Разнос был суров, но удивительно беспредметен – авторам критических статей не к чему было прицепиться. Не напишешь же открытым текстом, что в альманахе нет ничего советского. Главной мишенью, не сговариваясь, избрали Окуджаву – за дегероизацию. В этом и заключается один из парадоксов его биографии: в «Тарусских страницах» хватало другой крамолы, но критиковать ее – значило признавать, что описанные факты «имеют место». Затеялся бы чреватый опасностями спор о современности, тот самый разговор по существу, которого тогдашнее общество смертельно боялось: не только верхушка, подчеркиваю, но и общество, уже приспособившееся к половинчатости и боявшееся слишком крутых поворотов. Окуджава был идеальной мишенью потому, что писал о войне – а война была, как мы помним, последней консенсусной ценностью всего советского мифа: тут сходились и диссиденты, и номенклатура. И вдруг появляется текст, в котором героическое отсутствует полностью, а слабость, страх, тоска по дому заполняют все художественное пространство! Окуджава, между прочим, до выхода альманаха – который только затевался и мог в любой момент лопнуть – носил повесть в «Новый мир» Кондратовичу, но и заместитель главного редактора прогрессивнейшего шестидесятнического журнала сказал, что не видел на фронте ничего подобного. Окуджава привык отвечать на такие упреки фразой: «Значит, вы были на другом участке фронта».

Евгений Осетров в «Литгазете» упрекал Окуджаву в подражании сарояновскому роману «Приключения Весли Джексона»: оттуда, мол, перенята интонация простачка на войне.

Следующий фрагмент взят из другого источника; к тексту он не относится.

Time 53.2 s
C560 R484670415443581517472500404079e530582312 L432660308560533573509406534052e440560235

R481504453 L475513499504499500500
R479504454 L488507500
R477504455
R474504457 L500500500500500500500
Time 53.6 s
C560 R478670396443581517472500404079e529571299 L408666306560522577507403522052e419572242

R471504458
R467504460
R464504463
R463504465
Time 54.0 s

На самом деле прочитать «Приключения Весли Джексона» стоит хотя бы для того, чтобы по контрасту оценить новаторство Окуджавы: Сароян написал обычный плутовской роман, отсылающий к «Швейку», его придурковатый, но добрый герой не имеет ничего общего с трагическим романтиком, от чьего лица рассказан «Школяр», и абсурд войны у Окуджавы куда грозней сарояновского безобидного гротеска. Если и есть у этих сочинений нечто общее, то разве что сцена бритья, когда герой, глядя в зеркало, находит свою внешность чрезвычайно отталкивающей.

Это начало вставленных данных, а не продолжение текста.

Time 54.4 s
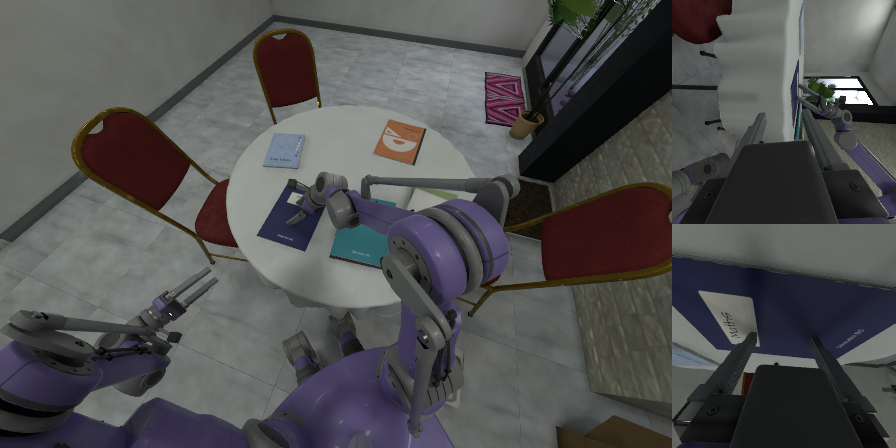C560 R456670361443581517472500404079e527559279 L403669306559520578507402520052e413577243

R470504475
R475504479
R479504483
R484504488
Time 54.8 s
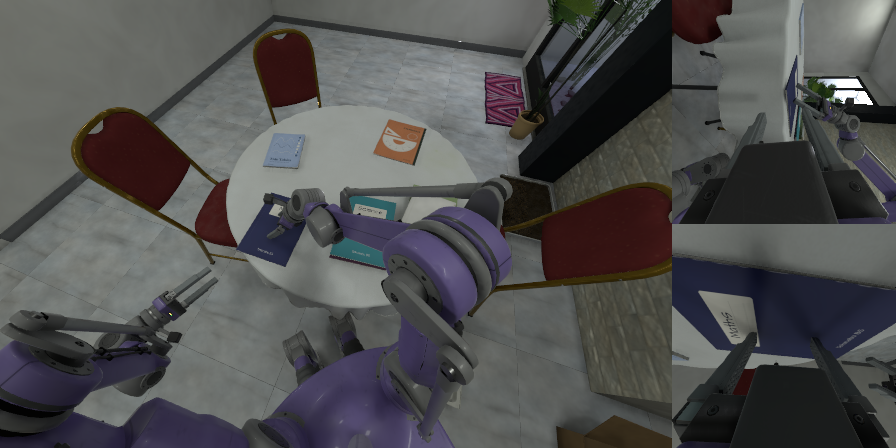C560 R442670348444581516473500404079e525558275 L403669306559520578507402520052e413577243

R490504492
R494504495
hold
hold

«Литература и жизнь», известная в литературных кругах под названием «ЛиЖи», пальнула громче, назвав «Школяра» «одной из самых явных неудач сборника»: «Повесть невероятно мелка, в ней нет и намека на смысл и идеи справедливой войны». Дальше герою достается упрек в эгоцентризме, а его сущность названа «потребительской» – вероятно, потому, что он все время голоден, а должен, сволочь, думать о Родине! Подключилась «Красная звезда», профессионально нашедшая в повести фактические ляпы: генерал приехал на НП командира батареи на «виллисе»! Не могло этого быть, ни на каком участке фронта. «Коммунист» упрекнул Окуджаву в оскорблении памяти погибших. Это оскорбление критик усмотрел в предисловии: «Это о том, как я воевал. Как меня убить хотели, но мне повезло. Я уж и не знаю, кого мне за это благодарить. А может быть, и некого». Оказывается, Окуджаве следует благодарить «тех, кто своей смертью спас живущих сегодня, в том числе и его самого».

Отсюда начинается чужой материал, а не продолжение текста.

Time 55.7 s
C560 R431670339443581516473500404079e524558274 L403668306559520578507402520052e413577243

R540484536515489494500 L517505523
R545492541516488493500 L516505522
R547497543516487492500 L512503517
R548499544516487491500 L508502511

Другие, более сдержанные рецензенты ставили в вину Окуджаве то, что война в его изображении – просто война, а смерть – просто смерть; тогда как война – наша, особенная, и смерть – советская, героическая. Впоследствии, как мы увидим, ту же претензию предъявит ему рецензент его первого сценария «Пусть всегда будет солнце». «Не показав общественной природы характера героя, автор, так сказать, предоставил слово его биологической природе, проявляющейся у персонажа в тяжких военных условиях как животный инстинкт самосохранения» (П. Николаев). Откуда они взяли этот штамп насчет того, что школяром владеет исключительно страх? Тоска по маме, сожаление о непрожитой жизни, обо всем, чего он не увидел и не сделал – это тоже биологическая природа? Брезгливость при виде немецкой ложки, оказавшаяся сильнее голода, – тоже биология? Добровольцем на фронт его инстинкт самосохранения погнал? Все эти авторы не замечают, как уподобляются столь узнаваемому, хоть и вымышленному, герою «Школяра», его коммунальному соседу Петру Лаврентьевичу Любимову (такой персонаж появится потом и в сценарии «Арбат, мой Арбат», – сосед Семибратов, который все корит Леньку Королева за нежелание пасть смертью храбрых; причем у Леньки в кармане повестка на завтра, а Семибратов останется в тылу). «Ты Родину-то любишь?» – спрашивает он школяра. И школяр отвечает ему с вызовом: «Люблю. Этому меня еще в первом классе научили».